SafeGraph may be a company that has reportedly sold data sets to developers that had to submerge its code in their apps. Seemingly, it seems this company has sold Android user’s location data. Google has instructed app developers to get rid of the SafeGraph code from their apps. If they dim to do so within the duration of 7-days since Google has informed them, they would face enforcement on the Google Play Store (essentially, removal from the Play Store).

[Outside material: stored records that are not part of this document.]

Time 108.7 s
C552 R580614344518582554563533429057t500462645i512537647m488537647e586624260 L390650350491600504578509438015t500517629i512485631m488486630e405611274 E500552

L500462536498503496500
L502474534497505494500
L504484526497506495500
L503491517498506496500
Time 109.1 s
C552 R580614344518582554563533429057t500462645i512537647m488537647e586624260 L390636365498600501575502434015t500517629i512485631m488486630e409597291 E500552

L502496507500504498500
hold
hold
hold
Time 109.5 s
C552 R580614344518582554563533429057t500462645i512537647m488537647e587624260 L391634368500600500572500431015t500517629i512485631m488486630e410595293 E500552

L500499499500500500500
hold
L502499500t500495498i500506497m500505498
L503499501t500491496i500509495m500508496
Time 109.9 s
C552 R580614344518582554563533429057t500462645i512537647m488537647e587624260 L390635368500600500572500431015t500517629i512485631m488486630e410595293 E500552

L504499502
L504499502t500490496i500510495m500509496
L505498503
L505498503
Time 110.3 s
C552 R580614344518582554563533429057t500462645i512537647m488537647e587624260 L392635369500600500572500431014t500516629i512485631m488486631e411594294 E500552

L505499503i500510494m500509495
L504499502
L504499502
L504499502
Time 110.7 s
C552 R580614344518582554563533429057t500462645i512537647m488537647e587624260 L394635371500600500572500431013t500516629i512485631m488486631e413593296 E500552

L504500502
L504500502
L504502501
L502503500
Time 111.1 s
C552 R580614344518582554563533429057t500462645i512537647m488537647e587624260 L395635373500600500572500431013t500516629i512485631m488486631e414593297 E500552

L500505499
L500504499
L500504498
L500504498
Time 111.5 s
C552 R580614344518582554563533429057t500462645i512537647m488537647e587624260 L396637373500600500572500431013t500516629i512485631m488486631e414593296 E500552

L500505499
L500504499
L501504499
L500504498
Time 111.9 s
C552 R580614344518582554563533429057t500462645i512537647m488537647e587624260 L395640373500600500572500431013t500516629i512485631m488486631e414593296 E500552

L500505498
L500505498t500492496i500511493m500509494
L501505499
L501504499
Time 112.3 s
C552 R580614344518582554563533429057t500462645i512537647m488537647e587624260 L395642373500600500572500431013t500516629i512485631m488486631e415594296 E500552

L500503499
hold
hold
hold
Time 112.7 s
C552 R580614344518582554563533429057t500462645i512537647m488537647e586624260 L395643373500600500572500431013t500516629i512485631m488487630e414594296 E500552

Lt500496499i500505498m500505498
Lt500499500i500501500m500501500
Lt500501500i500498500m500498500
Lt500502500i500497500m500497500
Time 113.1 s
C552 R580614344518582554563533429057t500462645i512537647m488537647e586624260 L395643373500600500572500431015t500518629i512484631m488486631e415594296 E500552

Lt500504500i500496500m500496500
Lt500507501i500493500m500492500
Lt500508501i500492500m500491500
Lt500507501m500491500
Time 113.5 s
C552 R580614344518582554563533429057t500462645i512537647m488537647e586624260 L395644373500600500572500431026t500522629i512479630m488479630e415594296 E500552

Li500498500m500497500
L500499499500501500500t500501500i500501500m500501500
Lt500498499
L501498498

The motherboard has terminated one such app was made by the US Centers for Disease Control, which gathered data in response to the pandemic. What SafeGraph reportedly did was sell its software development kit to app developers. This SDK would then keep track of the physical location of users, which SafeGraph would repackage then sell to third parties.

The news comes as big tech firms are facing more criticism and scrutiny from lawmakers over access to user data. And not just that: Google has also sustained negative attention to how it treats location data on its apps, not only third-party ones.

For instance, Google was found to track your location on Android even when you turn off Location History in 2018. This detection resulted during a lawsuit for consumer fraud by Arizona Attorney General Mark Brnovich. The lawsuit affirms that Google illegally kept track of Android users’ location without their approval; albeit users had disabled location tracking features. In line with the lawsuit, Google kept location tracking continuous within the background and only stopped it when users disabled system-level tracking.